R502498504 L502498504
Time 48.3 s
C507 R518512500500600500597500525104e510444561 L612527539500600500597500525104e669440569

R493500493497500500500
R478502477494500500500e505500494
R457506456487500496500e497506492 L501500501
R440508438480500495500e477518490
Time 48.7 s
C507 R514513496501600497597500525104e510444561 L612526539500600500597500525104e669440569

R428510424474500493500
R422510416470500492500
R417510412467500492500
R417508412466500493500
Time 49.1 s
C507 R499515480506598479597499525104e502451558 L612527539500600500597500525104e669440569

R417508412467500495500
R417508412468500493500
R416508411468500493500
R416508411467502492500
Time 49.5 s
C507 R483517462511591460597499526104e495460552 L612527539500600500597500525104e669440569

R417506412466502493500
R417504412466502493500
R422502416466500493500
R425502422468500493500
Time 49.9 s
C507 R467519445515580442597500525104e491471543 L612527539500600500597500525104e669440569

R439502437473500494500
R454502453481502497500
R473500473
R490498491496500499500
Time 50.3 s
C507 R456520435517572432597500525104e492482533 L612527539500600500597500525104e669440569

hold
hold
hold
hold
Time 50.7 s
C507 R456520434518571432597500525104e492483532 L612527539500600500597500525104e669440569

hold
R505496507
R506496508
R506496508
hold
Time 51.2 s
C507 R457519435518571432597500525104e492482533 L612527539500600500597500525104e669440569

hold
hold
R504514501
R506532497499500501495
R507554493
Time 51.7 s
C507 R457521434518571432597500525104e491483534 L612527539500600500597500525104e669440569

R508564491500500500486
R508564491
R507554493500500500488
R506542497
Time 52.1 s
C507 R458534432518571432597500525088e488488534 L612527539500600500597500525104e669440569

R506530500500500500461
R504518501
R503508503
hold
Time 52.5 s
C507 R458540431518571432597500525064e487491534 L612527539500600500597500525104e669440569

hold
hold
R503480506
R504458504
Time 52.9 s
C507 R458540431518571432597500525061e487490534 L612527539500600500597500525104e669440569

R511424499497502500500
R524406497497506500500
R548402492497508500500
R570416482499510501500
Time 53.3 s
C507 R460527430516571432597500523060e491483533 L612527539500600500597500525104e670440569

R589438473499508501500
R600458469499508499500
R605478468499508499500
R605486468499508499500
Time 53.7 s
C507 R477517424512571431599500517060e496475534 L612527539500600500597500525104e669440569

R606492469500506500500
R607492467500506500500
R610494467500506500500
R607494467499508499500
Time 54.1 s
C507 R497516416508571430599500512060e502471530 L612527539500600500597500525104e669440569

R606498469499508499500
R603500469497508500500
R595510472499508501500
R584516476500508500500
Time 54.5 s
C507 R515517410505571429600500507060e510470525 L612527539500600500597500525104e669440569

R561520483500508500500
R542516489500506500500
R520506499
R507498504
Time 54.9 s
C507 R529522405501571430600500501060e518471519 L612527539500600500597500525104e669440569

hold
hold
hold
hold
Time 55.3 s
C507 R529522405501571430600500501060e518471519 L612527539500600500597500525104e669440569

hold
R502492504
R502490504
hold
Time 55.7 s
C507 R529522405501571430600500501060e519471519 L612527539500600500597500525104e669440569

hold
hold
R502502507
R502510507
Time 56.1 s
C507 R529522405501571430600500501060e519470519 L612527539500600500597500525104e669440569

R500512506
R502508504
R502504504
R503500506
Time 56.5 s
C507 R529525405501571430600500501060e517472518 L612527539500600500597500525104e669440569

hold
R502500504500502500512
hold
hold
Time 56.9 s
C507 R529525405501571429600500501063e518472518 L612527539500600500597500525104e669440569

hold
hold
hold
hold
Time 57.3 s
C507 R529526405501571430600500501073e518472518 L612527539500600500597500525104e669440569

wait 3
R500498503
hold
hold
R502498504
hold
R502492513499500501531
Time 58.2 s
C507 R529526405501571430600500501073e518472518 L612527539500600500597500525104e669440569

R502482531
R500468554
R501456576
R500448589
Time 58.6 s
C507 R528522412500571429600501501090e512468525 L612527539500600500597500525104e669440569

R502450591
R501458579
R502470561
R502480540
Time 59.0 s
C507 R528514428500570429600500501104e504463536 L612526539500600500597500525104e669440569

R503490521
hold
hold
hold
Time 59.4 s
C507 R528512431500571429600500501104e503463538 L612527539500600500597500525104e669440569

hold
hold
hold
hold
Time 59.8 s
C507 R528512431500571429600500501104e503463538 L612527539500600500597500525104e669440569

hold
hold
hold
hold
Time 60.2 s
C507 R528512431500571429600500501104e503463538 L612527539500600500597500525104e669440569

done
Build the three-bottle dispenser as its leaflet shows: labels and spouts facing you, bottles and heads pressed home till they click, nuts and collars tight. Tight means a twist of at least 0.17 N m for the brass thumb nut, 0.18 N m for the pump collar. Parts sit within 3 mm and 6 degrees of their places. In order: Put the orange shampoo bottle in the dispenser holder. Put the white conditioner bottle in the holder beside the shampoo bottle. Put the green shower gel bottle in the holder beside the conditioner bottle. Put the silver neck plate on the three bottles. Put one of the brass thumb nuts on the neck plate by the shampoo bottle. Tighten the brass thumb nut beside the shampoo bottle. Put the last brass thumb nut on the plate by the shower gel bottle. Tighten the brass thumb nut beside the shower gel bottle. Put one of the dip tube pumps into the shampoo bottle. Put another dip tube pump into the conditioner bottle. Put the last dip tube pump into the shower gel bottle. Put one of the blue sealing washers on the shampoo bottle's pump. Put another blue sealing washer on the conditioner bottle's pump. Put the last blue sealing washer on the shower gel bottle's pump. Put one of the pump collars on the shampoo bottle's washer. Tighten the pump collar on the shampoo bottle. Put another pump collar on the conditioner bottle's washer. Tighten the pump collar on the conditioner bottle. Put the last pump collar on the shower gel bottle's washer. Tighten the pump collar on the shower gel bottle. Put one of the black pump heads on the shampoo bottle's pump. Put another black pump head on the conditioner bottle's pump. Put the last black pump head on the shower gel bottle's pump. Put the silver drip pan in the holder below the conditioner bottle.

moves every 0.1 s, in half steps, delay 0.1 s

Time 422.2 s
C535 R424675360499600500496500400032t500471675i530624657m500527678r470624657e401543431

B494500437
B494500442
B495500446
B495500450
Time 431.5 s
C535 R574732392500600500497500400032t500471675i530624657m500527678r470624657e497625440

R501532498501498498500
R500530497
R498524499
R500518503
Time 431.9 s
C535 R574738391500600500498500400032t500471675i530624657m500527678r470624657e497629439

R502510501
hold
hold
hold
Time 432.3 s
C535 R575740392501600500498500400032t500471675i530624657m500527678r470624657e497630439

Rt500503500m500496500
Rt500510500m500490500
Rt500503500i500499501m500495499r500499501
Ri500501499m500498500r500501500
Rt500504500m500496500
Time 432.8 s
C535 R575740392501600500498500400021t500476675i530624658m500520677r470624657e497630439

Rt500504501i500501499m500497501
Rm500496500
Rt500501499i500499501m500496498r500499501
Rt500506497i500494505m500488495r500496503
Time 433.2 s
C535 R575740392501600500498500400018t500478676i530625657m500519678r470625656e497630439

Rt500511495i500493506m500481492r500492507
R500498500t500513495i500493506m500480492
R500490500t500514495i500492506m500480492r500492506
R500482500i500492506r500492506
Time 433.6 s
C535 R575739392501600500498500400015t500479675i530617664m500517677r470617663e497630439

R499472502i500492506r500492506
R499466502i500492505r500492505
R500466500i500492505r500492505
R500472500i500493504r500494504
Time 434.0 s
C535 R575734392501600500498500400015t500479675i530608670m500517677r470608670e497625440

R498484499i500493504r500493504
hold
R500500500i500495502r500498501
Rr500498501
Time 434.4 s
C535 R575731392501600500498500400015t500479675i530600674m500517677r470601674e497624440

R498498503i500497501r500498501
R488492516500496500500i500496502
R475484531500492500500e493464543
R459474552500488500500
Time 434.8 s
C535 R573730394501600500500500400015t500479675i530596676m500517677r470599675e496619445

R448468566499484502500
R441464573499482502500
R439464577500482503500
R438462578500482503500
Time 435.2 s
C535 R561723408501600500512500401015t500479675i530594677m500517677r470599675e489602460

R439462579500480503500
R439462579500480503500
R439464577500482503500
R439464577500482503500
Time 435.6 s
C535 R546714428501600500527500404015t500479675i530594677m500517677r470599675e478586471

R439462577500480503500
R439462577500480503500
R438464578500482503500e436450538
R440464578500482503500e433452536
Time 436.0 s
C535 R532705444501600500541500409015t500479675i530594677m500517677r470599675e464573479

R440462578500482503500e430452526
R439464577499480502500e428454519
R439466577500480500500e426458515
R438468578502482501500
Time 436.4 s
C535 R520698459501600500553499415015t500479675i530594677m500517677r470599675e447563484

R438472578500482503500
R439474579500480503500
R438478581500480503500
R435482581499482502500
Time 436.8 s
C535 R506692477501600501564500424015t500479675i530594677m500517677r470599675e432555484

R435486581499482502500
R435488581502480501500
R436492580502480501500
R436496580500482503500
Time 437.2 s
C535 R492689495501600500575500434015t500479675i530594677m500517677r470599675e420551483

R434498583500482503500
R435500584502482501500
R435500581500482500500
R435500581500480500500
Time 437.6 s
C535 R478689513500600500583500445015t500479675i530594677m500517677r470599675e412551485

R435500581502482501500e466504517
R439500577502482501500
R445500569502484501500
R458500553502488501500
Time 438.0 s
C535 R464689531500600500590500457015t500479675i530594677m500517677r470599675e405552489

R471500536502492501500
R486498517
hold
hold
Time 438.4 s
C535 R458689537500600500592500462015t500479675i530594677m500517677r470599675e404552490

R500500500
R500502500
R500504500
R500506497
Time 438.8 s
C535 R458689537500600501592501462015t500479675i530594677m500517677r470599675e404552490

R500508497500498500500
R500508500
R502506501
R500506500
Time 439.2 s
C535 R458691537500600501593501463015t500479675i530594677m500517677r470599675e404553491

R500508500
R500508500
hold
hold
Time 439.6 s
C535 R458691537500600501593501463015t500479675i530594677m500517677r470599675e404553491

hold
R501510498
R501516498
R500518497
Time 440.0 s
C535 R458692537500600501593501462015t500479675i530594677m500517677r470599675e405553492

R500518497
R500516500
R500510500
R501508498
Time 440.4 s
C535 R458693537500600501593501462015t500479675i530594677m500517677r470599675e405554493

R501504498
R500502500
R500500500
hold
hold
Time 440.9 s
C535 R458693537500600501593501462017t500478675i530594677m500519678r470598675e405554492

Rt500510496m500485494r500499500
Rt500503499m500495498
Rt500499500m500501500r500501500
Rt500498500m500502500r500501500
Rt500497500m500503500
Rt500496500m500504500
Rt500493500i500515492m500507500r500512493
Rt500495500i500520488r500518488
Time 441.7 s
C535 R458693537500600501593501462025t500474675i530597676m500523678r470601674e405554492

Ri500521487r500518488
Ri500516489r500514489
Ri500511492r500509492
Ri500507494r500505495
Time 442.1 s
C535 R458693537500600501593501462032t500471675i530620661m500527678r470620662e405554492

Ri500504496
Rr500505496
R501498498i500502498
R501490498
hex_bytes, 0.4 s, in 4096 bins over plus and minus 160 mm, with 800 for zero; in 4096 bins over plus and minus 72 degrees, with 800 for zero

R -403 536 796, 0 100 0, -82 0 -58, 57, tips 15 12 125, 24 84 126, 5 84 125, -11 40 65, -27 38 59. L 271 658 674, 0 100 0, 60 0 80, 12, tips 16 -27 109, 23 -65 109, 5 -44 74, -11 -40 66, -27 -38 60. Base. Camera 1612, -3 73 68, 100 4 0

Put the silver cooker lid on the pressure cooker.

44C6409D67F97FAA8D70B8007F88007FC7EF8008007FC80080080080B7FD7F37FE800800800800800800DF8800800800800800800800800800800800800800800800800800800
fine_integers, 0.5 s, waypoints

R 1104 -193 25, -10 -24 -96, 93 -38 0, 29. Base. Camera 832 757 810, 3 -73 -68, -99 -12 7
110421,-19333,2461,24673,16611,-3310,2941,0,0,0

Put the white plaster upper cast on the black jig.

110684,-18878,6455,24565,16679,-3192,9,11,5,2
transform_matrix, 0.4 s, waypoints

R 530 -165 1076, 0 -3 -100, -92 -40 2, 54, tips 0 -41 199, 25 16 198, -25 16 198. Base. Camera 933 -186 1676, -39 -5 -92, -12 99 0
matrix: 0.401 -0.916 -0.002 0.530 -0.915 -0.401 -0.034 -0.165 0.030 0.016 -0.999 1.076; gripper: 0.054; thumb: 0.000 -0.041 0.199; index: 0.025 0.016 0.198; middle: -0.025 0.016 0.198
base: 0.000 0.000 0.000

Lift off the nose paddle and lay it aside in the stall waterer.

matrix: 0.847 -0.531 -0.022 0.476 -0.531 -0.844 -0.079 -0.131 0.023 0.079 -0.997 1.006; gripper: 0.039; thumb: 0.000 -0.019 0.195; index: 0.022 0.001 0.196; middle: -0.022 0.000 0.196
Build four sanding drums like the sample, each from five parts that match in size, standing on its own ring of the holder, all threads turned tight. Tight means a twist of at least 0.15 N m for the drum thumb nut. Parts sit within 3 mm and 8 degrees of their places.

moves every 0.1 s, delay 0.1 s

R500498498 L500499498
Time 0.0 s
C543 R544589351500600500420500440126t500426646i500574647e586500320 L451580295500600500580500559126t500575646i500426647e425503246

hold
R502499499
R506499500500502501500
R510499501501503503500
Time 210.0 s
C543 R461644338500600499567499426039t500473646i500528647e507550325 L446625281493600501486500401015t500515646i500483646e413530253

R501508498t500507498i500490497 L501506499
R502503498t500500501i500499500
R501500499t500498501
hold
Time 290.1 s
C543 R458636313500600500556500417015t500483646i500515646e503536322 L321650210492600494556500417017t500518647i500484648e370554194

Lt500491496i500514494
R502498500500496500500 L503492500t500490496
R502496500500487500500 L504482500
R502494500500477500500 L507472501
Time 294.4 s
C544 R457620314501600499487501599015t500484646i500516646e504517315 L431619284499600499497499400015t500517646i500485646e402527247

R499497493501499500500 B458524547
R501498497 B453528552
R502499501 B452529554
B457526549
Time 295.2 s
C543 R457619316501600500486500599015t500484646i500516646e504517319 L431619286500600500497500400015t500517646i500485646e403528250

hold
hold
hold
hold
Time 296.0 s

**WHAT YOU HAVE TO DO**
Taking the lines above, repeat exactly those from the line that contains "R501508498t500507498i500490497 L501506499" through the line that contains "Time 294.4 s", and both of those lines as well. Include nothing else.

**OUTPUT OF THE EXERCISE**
R501508498t500507498i500490497 L501506499
R502503498t500500501i500499500
R501500499t500498501
hold
Time 290.1 s
C543 R458636313500600500556500417015t500483646i500515646e503536322 L321650210492600494556500417017t500518647i500484648e370554194

Lt500491496i500514494
R502498500500496500500 L503492500t500490496
R502496500500487500500 L504482500
R502494500500477500500 L507472501
Time 294.4 s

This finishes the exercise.